17. Iron Maiden, “Alexander the Great”
From: Somewhere in Time (1986)
If the subject wasn’t clear from the title of this Iron Maiden song, the lyrics will certainly help: “Near to the east / In a part of ancient Greece / In an ancient land called Macedonia / Was born a son / To Philip of Macedon / The legend, his name was Alexander.” Naturally the song ends with the death of Alexander, brought on by fever.
18. The Eagles, “Hotel California”
From: Hotel California (1976)
In the 2013 documentary History of the Eagles, Don Henley described “Hotel California” as “a journey from innocence to experience…that’s all.” But there sure is a whole lot that happens in between those two things. A person, tired from driving through the desert alone, finds themselves trapped in a labyrinth of strange characters, pink champagne on ice and no way out.

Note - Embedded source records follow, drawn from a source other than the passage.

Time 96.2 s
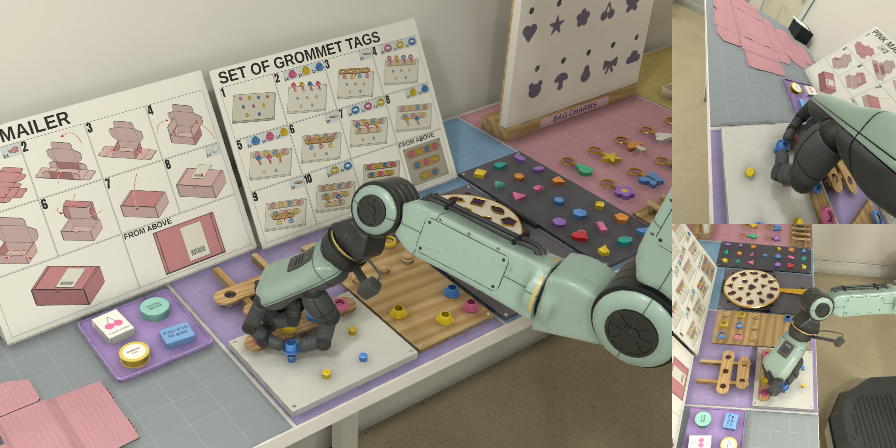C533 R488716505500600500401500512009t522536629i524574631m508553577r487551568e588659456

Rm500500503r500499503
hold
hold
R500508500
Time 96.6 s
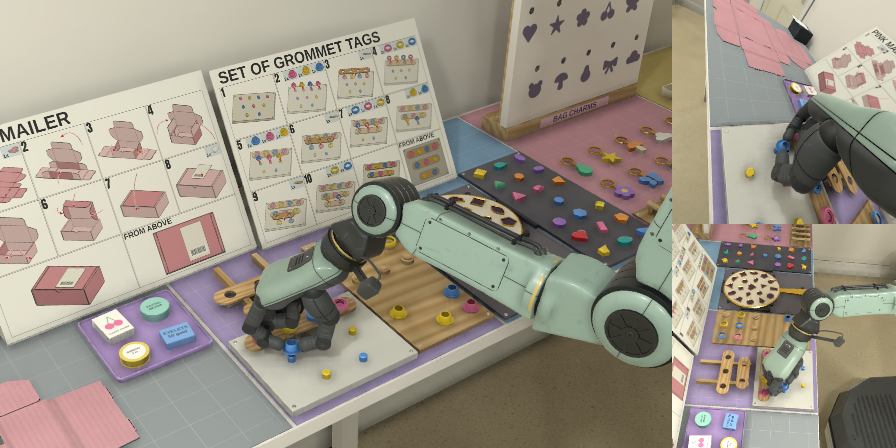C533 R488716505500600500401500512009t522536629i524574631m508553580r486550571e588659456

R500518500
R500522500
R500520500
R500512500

19. Heart, “All I Wanna Do Is Make Love to You”
From: Brigade (1990)
Heart frankly wasn’t thrilled to be recording “All I Wanna Do Is Make Love to You.” “Actually we had sworn off it because it kind of stood for everything we wanted to get away from,” Ann Wilson noted in the liner notes to The Road Home. Written original for Don Henley by Robert John “Mutt” Lange, some of the words needed to be adjusted for a female singer, who tells a rather uncomfortable story about getting pregnant by another man since her own partner is infertile.
20. Pearl Jam, “Jeremy”
From: Ten (1991)
Here’s another story about a young kid who grows up to be a mass murderer. It was actually based on two true stories. The first occurred in January 1981 when a 15-year-old boy named Jeremy Wade Delle shot himself in front of his English class in Richardson, Texas. And then there was also a student Eddie Vedder knew himself back in his school days in San Diego, who committed a school shooting.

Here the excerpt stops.